Narrative art forms such as rakugo and rôkyoku come from a genealogy of Japanese minimalist medieval (12th cent) performing arts which includes noh theater and biwa hôshi. Biwa hôshi were lute players who recited martial epics for audiences while accompanying themselves on the lute. Noh theater was characterized by uniform stage spaces and the sparse use of props. Therefore, both art forms demand that the audience invest a high degree of their own imagination in filling out the particulars of a story. That would include mentally allowing a stage space to expand or contract temporally or physically to imagine performers traveling immense distances or long periods of time. Or imaging the same space as an outdoor scene or the inside of a dwelling.
Rôkyoku is narrative singing, usually with shamisen accompaniment. It has an eight-hundred-year history. It stems from biwa hôshi (lute playing recitation mentioned above) but it went through a similar evolution as the chanting in the puppet theater (bunraku) in which the lute was replaced by the shamisen. It is also related to narrative Buddhist sermons, used to relay Buddhist texts or homilies to illiterate audiences.

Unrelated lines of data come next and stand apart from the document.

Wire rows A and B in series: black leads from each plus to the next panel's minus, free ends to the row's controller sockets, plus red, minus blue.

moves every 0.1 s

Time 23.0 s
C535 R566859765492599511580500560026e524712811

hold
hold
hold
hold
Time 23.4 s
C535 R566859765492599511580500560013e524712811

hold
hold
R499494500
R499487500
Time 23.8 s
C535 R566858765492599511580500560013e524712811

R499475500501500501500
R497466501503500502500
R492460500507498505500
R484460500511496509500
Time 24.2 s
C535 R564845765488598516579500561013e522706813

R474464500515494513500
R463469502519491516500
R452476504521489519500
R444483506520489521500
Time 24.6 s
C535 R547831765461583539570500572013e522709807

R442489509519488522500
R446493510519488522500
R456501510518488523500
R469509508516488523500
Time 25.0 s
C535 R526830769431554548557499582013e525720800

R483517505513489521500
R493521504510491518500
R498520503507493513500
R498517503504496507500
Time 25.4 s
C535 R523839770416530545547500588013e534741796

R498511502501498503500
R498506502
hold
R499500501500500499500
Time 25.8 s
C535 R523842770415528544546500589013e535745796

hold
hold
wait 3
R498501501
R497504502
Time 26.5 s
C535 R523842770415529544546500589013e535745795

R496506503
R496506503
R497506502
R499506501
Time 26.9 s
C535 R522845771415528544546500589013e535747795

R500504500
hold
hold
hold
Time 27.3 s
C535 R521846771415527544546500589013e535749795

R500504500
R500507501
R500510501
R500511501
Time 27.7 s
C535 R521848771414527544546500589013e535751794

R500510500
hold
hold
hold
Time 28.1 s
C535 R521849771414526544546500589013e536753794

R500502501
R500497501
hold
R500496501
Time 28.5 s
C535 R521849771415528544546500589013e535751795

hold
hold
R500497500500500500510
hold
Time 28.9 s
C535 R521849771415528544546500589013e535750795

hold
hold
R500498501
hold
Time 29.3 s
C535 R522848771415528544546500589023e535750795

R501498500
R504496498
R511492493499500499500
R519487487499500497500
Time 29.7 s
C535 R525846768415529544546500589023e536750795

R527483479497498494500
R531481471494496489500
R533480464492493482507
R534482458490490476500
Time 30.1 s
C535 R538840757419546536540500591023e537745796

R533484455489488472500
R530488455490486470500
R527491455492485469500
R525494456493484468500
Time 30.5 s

Rakugo is sometimes translated as sit-down comedy, because the performer is seated while telling humorous stories. Rakugo proper has a nearly a five-century history with roots in setsuwa (spoken stories—oral narration of folk tales), humorous Buddhist sermons, and otogishû (advisors to warlords who would also recite books and tell stories). By the mid-17th century, professional story tellers could make a living telling humorous stories. Today, rakugo is performed by seated storytellers (hanashi-ka), who use a minimum of props (often just a fan) to tell funny stories that require that the audience use their imagination to fill out the story.
Rakugo and rôkyoku are unique art forms from Japan that both have histories of more than five hundred years. They have acquired their characteristic minimalism from the prior art forms based in chanting that encourage the audience to imagine the details of the performance rather than giving those details to the audience in the form of props, sets, or costumes.